Try pushing a task that gets the local IP address and process ID of the worker instance.
controller$push(
name = "get worker IP address and process ID",
command = paste(nanonext::ip_addr()[1], ps::ps_pid())
)
Wait for the task to complete and look at the result.
controller$wait()
result <- controller$pop()
result$result[[1]]
#> [1] "192.168.0.2 27336"
Please use the result to verify that the task really ran on a worker
as intended. The process ID above should agree with the one from the
handle (except on
Windows because the actual R process may be different from the
Rscript.exe
process created first). In addition, if the
worker is running on a different computer, the worker IP address should
be different than the local IP address. Since our custom launcher
creates local processes, the IP addresses are the same in this case, but
they should be different for a SLURM or AWS Batch launcher.
as.character(nanonext::ip_addr())[1]
#> "192.168.0.2"
controller$launcher$instances$handle[[1]]$get_pid()
#> [1] 27336
If you did not set any timeouts or task limits, the worker that ran the task should still be running.
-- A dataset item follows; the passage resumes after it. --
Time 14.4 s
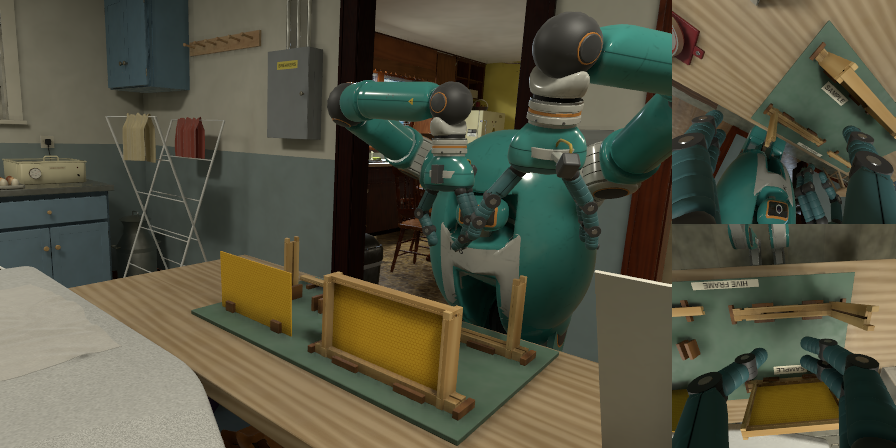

The other worker had no tasks, so it did not need to launch.
controller$launcher$instances$handle[[1]]$is_alive()
#> [1] TRUE
When you are done, terminate the controller. This severs the underlying network connections of the controller, which terminates the workers and dispatcher.
controller$terminate()
Finally, use the process monitoring interface of your computing
platform or operating system
(e.g. crew::crew_monitor_local()
if using
crew_controller_local()
) to verify that all
crew
workers are terminated.
Load testing
If the informal testing succeeded, we recommend you scale up testing to more ambitious scenarios. As one example, you can test that your workers can auto-scale and quickly churn through a large number of tasks.
library(crew)
controller <- crew_controller_custom(
seconds_idle = 2L,
workers = 2L
)
controller$start()
# Push 100 tasks
for (index in seq_len(100L)) {
name <- paste0("task_", index)
controller$push(name = name, command = index, data = list(index = index))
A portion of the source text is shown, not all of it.